They are provided as a list of integers, where a value ``k``
impiles that at iteration step ``t`` scan will pass to ``fn``
the slice ``t+k``. Default value is ``[0]``
Any Theano variable in the list ``sequences`` is automatically
wrapped into a dictionary where ``taps`` is set to ``[0]``
outputs_info
``outputs_info`` is the list of Theano variables or dictionaries
describing the initial state of the outputs computed
recurrently. When this initial states are given as dictionary
optional information can be provided about the output corresponding
to these initial states. The dictionary should have the following
keys:
* ``initial`` -- Theano variable that represents the initial
state of a given output. In case the output is not computed
recursively (think of a map) and does not require a initial
state this field can be skiped. Given that only the previous
time step of the output is used by ``fn`` the initial state
should have the same shape as the output. If multiple time
taps are used, the initial state should have one extra
dimension that should cover all the possible taps. For example
if we use ``-5``, ``-2`` and ``-1`` as past taps, at step 0,
``fn`` will require (by an abuse of notation) ``output[-5]``,
``output[-2]`` and ``output[-1]``. This will be given by
the initial state, which in this case should have the shape
(5,)+output.shape. If this variable containing the initial
state is called ``init_y`` then ``init_y[0]`` *corresponds to*
``output[-5]``. ``init_y[1]`` *correponds to* ``output[-4]``,
``init_y[2]`` corresponds to ``output[-3]``, ``init_y[3]``
coresponds to ``output[-2]``, ``init_y[4]`` corresponds to
``output[-1]``. While this order might seem strange, it comes
natural from splitting an array at a given point. Assume that
we have a array ``x``, and we choose ``k`` to be time step
``0``. Then our initial state would be ``x[:k]``, while the
output will be ``x[k:]``. Looking at this split, elements in
``x[:k]`` are ordered exactly like those in ``init_y``.

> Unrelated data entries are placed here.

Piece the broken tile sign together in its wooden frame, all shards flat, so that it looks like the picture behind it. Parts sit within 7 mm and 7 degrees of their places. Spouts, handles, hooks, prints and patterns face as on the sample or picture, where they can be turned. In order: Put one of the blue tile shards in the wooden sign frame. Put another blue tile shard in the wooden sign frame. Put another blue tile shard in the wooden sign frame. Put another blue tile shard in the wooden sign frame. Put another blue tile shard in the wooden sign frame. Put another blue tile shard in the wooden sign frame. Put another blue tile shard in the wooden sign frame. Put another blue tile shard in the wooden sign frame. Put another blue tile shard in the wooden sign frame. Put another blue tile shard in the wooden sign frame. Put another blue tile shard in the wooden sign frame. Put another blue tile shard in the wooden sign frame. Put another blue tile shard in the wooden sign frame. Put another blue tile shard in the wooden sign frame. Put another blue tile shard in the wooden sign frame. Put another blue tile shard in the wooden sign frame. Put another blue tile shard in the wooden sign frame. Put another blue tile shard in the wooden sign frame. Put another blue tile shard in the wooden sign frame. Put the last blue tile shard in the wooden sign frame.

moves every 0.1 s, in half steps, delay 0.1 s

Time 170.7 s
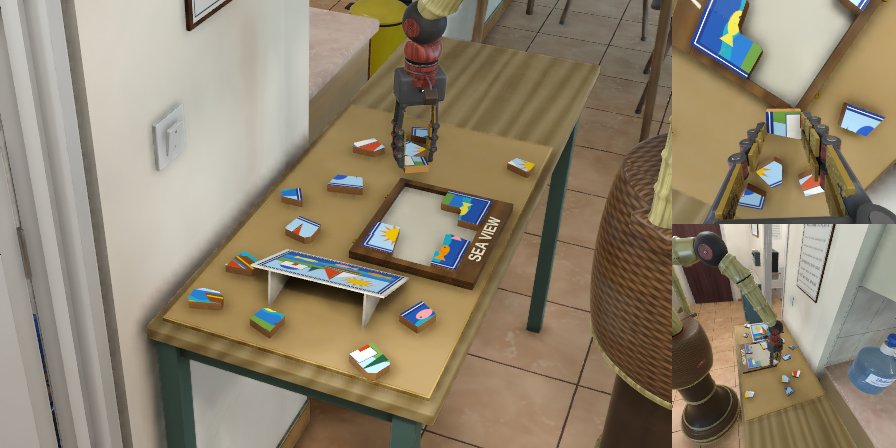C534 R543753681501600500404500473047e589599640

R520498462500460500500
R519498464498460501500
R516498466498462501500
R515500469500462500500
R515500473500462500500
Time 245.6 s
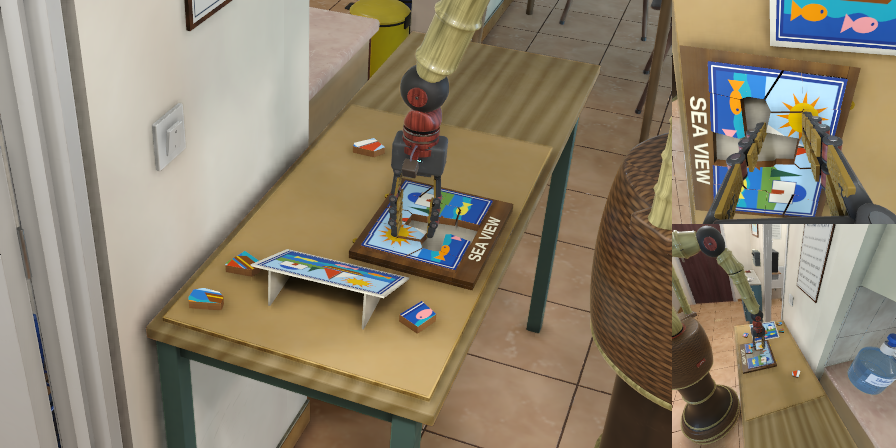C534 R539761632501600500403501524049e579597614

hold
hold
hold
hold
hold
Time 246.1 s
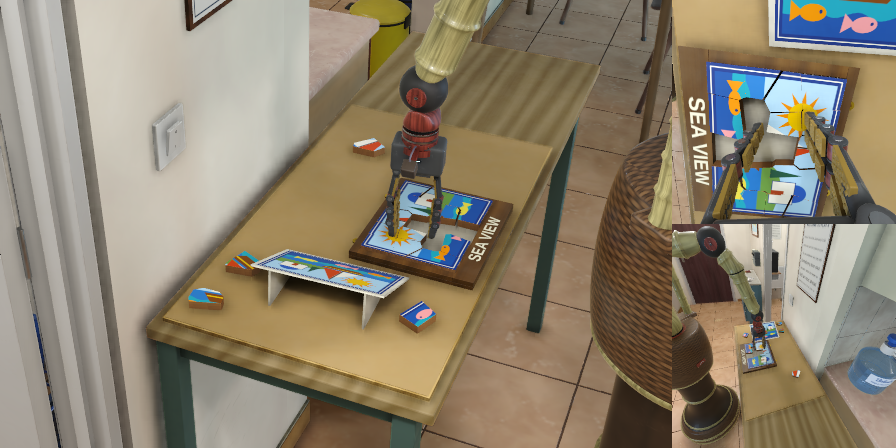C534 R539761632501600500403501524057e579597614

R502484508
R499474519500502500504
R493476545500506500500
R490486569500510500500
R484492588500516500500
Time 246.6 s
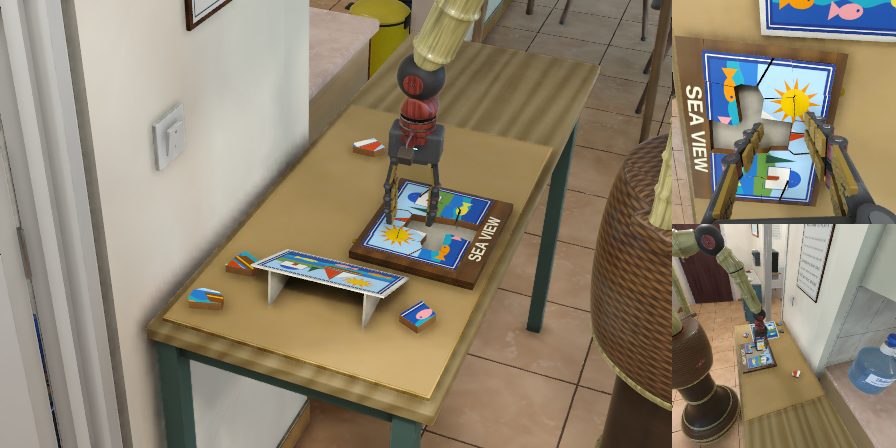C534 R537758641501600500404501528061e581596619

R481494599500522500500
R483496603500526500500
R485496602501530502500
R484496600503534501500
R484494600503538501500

* ``taps`` -- Temporal taps of the output that will be pass to
``fn``. They are provided as a list of *negative* integers,
where a value ``k`` implies that at iteration step ``t`` scan
will pass to ``fn`` the slice ``t+k``.
``scan`` will follow this logic if partial information is given:
* If an output is not wrapped in a dictionary, ``scan`` will wrap
it in one assuming that you use only the last step of the output
(i.e. it makes your tap value list equal to [-1]).
* If you wrap an output in a dictionary and you do not provide any
taps but you provide an initial state it will assume that you are
using only a tap value of -1.
* If you wrap an output in a dictionary but you do not provide any
initial state, it assumes that you are not using any form of
taps.
* If you provide a ``None`` instead of a variable or a empty
dictionary ``scan`` assumes that you will not use any taps for
this output (like for example in case of a map)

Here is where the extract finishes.